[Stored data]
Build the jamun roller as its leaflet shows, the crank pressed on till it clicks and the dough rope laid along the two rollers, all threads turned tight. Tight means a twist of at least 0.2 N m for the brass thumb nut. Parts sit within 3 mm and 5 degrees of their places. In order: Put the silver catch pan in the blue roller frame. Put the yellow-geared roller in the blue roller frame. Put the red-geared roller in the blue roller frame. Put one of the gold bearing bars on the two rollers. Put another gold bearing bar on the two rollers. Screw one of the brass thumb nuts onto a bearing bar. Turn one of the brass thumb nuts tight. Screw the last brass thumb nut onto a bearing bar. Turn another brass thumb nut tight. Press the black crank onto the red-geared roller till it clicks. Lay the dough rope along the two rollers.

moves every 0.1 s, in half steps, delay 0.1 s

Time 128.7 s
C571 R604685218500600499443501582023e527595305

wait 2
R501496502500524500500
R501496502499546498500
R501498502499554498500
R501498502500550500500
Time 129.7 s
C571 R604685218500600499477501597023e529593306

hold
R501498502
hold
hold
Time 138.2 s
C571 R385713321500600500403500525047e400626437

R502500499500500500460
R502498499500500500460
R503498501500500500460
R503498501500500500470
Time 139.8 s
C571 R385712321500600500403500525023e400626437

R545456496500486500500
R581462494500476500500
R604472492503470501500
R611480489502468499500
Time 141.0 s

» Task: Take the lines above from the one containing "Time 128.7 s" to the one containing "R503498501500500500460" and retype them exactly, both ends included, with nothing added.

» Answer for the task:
Time 128.7 s
C571 R604685218500600499443501582023e527595305

wait 2
R501496502500524500500
R501496502499546498500
R501498502499554498500
R501498502500550500500
Time 129.7 s
C571 R604685218500600499477501597023e529593306

hold
R501498502
hold
hold
Time 138.2 s
C571 R385713321500600500403500525047e400626437

R502500499500500500460
R502498499500500500460
R503498501500500500460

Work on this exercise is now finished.